Primera clase. Clase única – Han recorrido todos los grados de la escala y se han despojado de todas las impurezas de la materia. Por haber alcanzado la suma de perfección de la cual es susceptible la criatura, no han de sufrir más pruebas ni expiaciones. Al no estar más sujetos a la reencarnación en cuerpos perecederos, la vida es para ellos eterna y la disfrutan en el seno de Dios. Gozan de una felicidad inalterable, porque no están sujetos a las necesidades ni a las vicisitudes de la vida material; pero esta felicidad no es de manera alguna la de una ociosidad monótona que transcurre en una perpetua contemplación. Son los mensajeros y los ministros de Dios, cuyas órdenes ejecutan para el mantenimiento de la armonía universal. Comandan a todos los Espíritus que les son inferiores, ayudándolos a perfeccionarse y asignándoles su misión. Asistir a los hombres en sus aflicciones, inclinarlos al bien o a la expiación de las faltas que los alejan de la felicidad suprema, es para ellos una agradable ocupación. A veces son designados con los nombres de ángeles, arcángeles o serafines. Los hombres pueden entrar en comunicación con ellos, pero muy presuntuoso sería quien pretendiese tenerlos constantemente a sus órdenes.

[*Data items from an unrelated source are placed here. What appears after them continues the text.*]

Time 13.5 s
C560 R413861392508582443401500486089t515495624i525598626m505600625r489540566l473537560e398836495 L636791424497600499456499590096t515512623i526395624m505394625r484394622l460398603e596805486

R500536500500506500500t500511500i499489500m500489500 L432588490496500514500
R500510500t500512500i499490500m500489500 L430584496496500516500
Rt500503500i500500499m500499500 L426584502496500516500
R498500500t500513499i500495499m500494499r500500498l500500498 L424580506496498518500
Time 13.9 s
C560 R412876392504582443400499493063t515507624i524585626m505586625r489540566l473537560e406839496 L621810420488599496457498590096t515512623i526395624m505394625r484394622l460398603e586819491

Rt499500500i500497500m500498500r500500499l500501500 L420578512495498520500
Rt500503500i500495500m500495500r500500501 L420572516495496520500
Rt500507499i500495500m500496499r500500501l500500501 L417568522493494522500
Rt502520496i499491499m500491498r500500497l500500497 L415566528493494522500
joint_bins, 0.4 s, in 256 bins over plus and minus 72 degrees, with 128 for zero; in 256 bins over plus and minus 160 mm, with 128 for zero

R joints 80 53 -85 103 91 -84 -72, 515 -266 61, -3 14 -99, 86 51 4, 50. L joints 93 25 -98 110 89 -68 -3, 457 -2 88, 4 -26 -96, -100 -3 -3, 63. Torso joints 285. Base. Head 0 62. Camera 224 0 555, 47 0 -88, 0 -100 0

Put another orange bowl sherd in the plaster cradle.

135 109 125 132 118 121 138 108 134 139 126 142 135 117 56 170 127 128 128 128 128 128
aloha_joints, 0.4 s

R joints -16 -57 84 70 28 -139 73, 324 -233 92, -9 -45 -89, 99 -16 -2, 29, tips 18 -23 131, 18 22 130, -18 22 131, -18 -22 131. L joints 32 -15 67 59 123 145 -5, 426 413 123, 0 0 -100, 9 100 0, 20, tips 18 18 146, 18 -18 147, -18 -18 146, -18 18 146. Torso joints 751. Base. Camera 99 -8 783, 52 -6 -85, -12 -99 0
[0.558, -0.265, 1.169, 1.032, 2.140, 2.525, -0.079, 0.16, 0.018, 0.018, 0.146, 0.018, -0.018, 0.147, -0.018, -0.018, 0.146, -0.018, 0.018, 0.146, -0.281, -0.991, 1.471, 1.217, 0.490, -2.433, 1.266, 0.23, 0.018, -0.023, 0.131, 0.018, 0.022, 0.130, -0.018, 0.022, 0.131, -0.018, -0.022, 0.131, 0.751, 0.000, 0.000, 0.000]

ESPÍRITUS ERRANTES O ENCARNADOS

En el aspecto de las cualidades íntimas, los Espíritus son de diferentes órdenes, que recorren sucesivamente a medida que se depuran. Con respecto al estado en que se encuentran, pueden hallarse: encarnados, es decir, unidos a un cuerpo en algún mundo, o errantes, es decir, despojados del cuerpo material y esperando una nueva encarnación para mejorarse. Los Espíritus errantes no forman una categoría especial: es uno de los estados en los cuales pueden encontrarse. El estado errante o de erraticidad de manera ninguna constituye una inferioridad para los Espíritus, puesto que pueden allí haberlos en todos los grados. Todo Espíritu que no esté encarnado es, por esto mismo, errante, con excepción de los Espíritus puros que, al no tener que pasar más por encarnaciones, se encuentran en su estado definitivo. Al ser la encarnación un estado transitorio, la erraticidad es en realidad el estado normal de los Espíritus, y de ningún modo este estado es forzosamente una expiación para ellos; son felices o infelices según el grado de su elevación y de acuerdo al bien o al mal que hayan hecho.